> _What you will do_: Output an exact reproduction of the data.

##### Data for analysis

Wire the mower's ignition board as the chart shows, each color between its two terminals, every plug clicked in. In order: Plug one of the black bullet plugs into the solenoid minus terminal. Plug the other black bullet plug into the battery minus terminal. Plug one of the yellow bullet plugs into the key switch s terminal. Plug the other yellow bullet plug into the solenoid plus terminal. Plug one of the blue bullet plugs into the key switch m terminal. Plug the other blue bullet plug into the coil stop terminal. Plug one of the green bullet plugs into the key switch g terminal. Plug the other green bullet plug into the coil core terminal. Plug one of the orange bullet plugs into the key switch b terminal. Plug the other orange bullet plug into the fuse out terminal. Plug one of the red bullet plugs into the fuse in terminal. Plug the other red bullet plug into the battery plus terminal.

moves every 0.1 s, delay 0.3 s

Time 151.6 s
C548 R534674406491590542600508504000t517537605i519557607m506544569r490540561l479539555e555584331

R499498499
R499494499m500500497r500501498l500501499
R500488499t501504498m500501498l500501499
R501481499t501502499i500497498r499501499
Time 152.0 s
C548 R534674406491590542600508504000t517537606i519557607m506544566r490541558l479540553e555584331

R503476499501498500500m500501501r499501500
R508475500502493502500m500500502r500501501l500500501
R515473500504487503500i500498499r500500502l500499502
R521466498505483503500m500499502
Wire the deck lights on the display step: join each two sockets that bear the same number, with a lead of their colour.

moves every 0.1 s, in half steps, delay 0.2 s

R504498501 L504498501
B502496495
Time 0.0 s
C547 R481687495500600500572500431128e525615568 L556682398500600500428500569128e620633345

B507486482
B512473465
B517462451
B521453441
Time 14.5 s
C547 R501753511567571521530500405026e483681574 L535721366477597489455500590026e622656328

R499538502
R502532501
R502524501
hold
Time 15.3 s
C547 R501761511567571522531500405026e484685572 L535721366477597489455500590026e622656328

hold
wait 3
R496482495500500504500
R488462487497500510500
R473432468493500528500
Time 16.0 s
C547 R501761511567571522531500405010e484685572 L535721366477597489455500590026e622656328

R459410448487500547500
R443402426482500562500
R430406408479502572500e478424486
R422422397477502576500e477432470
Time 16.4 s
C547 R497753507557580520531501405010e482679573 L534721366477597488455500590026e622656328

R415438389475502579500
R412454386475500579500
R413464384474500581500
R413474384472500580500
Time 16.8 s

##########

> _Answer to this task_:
Wire the mower's ignition board as the chart shows, each color between its two terminals, every plug clicked in. In order: Plug one of the black bullet plugs into the solenoid minus terminal. Plug the other black bullet plug into the battery minus terminal. Plug one of the yellow bullet plugs into the key switch s terminal. Plug the other yellow bullet plug into the solenoid plus terminal. Plug one of the blue bullet plugs into the key switch m terminal. Plug the other blue bullet plug into the coil stop terminal. Plug one of the green bullet plugs into the key switch g terminal. Plug the other green bullet plug into the coil core terminal. Plug one of the orange bullet plugs into the key switch b terminal. Plug the other orange bullet plug into the fuse out terminal. Plug one of the red bullet plugs into the fuse in terminal. Plug the other red bullet plug into the battery plus terminal.

moves every 0.1 s, delay 0.3 s

Time 151.6 s
C548 R534674406491590542600508504000t517537605i519557607m506544569r490540561l479539555e555584331

R499498499
R499494499m500500497r500501498l500501499
R500488499t501504498m500501498l500501499
R501481499t501502499i500497498r499501499
Time 152.0 s
C548 R534674406491590542600508504000t517537606i519557607m506544566r490541558l479540553e555584331

R503476499501498500500m500501501r499501500
R508475500502493502500m500500502r500501501l500500501
R515473500504487503500i500498499r500500502l500499502
R521466498505483503500m500499502
Wire the deck lights on the display step: join each two sockets that bear the same number, with a lead of their colour.

moves every 0.1 s, in half steps, delay 0.2 s

R504498501 L504498501
B502496495
Time 0.0 s
C547 R481687495500600500572500431128e525615568 L556682398500600500428500569128e620633345

B507486482
B512473465
B517462451
B521453441
Time 14.5 s
C547 R501753511567571521530500405026e483681574 L535721366477597489455500590026e622656328

R499538502
R502532501
R502524501
hold
Time 15.3 s
C547 R501761511567571522531500405026e484685572 L535721366477597489455500590026e622656328

hold
wait 3
R496482495500500504500
R488462487497500510500
R473432468493500528500
Time 16.0 s
C547 R501761511567571522531500405010e484685572 L535721366477597489455500590026e622656328

R459410448487500547500
R443402426482500562500
R430406408479502572500e478424486
R422422397477502576500e477432470
Time 16.4 s
C547 R497753507557580520531501405010e482679573 L534721366477597488455500590026e622656328

R415438389475502579500
R412454386475500579500
R413464384474500581500
R413474384472500580500
Time 16.8 s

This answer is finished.